First, the circumstances of this case are distinguishable from those presented in Riegel. The central issue presented in that case was the removability of a third-party action that was severed from the original action in state court after remand but prior to a second removal to federal court. Id. at 937-38. In that case, the plaintiff filed his original complaint in state court, and then the defendant filed a third-party complaint against a third party for indemnity. Id. at 937. The third-party defendant then removed the entire case to federal court, where it was remanded back to state court.

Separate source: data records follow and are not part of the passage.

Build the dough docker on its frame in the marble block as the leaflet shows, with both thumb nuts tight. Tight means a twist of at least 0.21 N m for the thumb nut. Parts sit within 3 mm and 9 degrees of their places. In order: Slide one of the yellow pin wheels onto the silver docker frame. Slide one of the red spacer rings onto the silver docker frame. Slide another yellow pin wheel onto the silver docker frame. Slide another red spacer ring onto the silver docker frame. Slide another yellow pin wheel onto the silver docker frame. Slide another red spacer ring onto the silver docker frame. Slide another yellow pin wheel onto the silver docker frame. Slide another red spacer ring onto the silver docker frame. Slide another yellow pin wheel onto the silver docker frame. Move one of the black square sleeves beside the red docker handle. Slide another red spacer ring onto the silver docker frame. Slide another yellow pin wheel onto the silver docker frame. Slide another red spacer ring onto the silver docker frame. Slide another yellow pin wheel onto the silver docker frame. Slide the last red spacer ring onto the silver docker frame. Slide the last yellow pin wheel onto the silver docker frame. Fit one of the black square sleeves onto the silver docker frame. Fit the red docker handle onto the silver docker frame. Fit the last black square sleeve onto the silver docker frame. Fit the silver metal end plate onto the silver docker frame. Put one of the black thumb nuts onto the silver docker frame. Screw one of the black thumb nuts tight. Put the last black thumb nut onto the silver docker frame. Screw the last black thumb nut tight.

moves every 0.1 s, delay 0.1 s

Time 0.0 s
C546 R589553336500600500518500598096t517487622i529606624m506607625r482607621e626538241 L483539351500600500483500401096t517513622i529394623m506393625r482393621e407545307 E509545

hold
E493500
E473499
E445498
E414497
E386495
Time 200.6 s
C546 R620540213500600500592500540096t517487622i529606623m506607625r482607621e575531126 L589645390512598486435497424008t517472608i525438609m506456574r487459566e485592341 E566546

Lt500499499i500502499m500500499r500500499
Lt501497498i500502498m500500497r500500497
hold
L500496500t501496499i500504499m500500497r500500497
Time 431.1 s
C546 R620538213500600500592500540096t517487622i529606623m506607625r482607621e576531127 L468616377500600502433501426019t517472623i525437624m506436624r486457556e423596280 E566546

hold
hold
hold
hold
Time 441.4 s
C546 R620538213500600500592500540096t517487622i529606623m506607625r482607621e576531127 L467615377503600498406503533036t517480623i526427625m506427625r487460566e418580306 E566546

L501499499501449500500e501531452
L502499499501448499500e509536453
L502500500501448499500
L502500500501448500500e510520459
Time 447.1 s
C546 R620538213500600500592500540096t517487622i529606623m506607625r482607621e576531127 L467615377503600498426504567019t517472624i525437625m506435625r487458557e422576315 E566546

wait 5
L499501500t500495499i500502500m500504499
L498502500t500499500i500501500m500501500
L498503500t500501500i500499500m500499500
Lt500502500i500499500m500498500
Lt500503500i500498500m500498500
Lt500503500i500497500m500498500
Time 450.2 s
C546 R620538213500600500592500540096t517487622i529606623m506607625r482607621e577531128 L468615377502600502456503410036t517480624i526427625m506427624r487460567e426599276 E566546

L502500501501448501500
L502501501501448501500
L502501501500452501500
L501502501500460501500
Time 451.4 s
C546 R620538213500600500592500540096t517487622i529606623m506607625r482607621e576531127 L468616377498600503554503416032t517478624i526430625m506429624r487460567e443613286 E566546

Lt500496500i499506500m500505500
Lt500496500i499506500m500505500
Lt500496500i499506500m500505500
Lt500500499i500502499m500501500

Id. At that point, the state court judge severed the third-party complaint from the original cause of action. Id. Again, the case was removed by the third-party defendant to federal court. Id. However, this time the federal court refused to remand the indemnity suit. Id. The Fifth Circuit upheld the district court's retention of the indemnity suit, finding that it did not have the effect of defeating the plaintiff's choice of forum and that the third-party defendant was just "as much a `defendant' as if an original action had been brought against him." Id. at 938.

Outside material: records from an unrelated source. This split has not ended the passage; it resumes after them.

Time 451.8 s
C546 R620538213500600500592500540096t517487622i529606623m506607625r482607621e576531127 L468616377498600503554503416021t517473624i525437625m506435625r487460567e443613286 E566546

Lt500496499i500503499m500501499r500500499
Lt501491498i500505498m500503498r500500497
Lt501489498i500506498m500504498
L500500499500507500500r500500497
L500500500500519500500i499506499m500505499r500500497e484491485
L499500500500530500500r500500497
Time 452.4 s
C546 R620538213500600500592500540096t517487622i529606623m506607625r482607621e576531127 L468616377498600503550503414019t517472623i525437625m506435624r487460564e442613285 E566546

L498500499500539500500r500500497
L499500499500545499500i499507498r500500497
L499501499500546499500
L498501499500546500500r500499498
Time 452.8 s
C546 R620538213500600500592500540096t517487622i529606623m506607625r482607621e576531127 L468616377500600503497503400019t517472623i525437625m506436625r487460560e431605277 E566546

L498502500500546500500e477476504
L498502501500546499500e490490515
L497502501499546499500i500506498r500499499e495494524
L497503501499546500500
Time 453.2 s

The key fact of Riegel is that the removal by third-party defendants was proper only after the state court severed the third-party complaint from the original cause of action. Here, the Third-Party Plaintiffs' Complaint has not been severed from the original cause of action. Third-Party Defendants attempted to effectuate this same result by seeking to have this Court dismiss its original Interpleader and realign the parties, and it now argues that this would achieve the same result as a severance. The problem with this proposed solution is that it ignores the fact that this case was improperly removed in the first instance, and therefore, this Court has no jurisdiction to dismiss its Interpleader or to realign the parties. This Court must observe the technicalities of the statutes that both grant and withhold its jurisdiction to hear cases, and this Court is without jurisdiction to hear this case.

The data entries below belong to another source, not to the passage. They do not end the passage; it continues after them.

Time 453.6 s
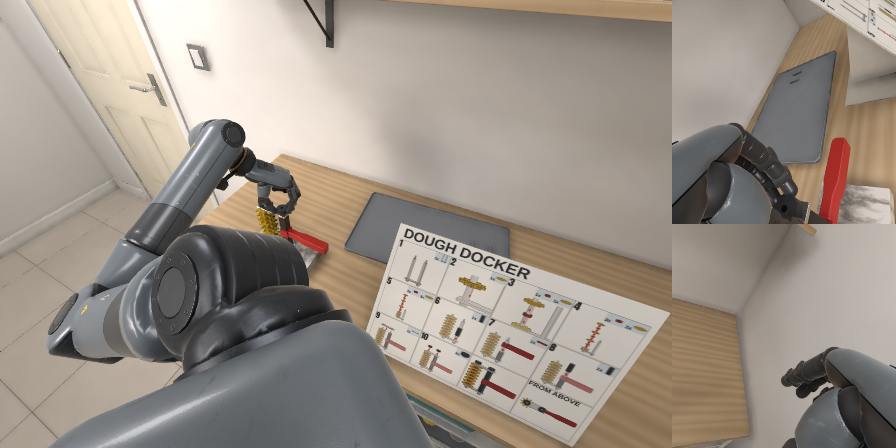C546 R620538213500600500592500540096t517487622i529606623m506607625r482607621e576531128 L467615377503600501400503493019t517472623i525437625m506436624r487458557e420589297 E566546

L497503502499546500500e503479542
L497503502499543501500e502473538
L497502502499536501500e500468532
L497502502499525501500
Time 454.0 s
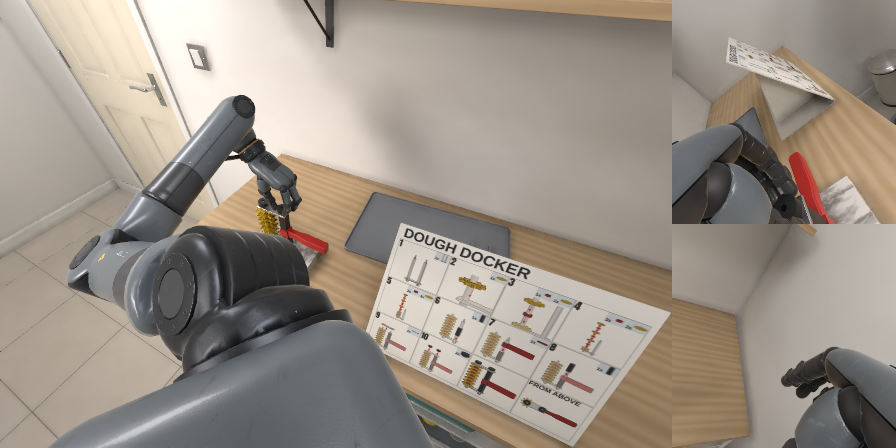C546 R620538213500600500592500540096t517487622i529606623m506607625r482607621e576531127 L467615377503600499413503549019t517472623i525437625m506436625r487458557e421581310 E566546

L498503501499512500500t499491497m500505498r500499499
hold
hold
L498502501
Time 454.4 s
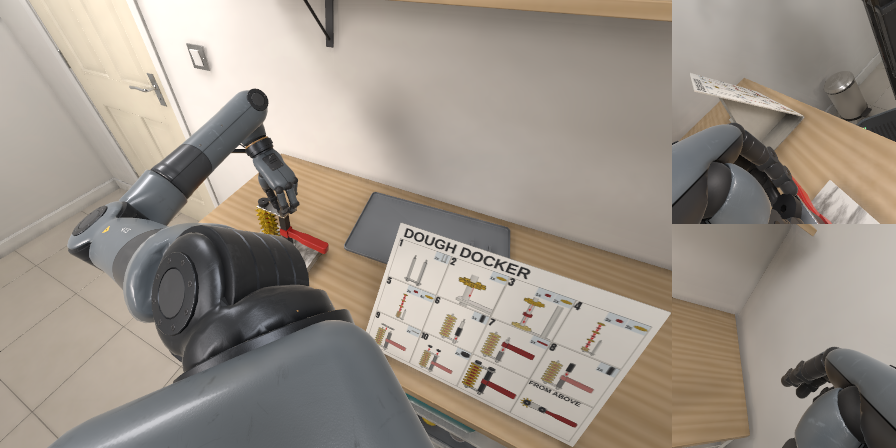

Avis is free to seek dismissal of its Interpleader and realignment of the parties in state court. Should the state court grant such motions, and should Avis become the actual defendant in this lawsuit, and if the case falls within the boundaries of federal subject matter jurisdiction, it will have the power to remove this case to federal court. However, at the present time it does not have such power under § 1441(a).
IV. Conclusion
Because this cause of action was improperly removed by Third-Party Defendant and this Court is without jurisdiction under 28 U.S.C. § 1441(a), this Court respectfully REMANDS this case to the 344th District Court, Chambers County, Texas. Each party is to bear its own taxable costs and expenses incurred herein to date.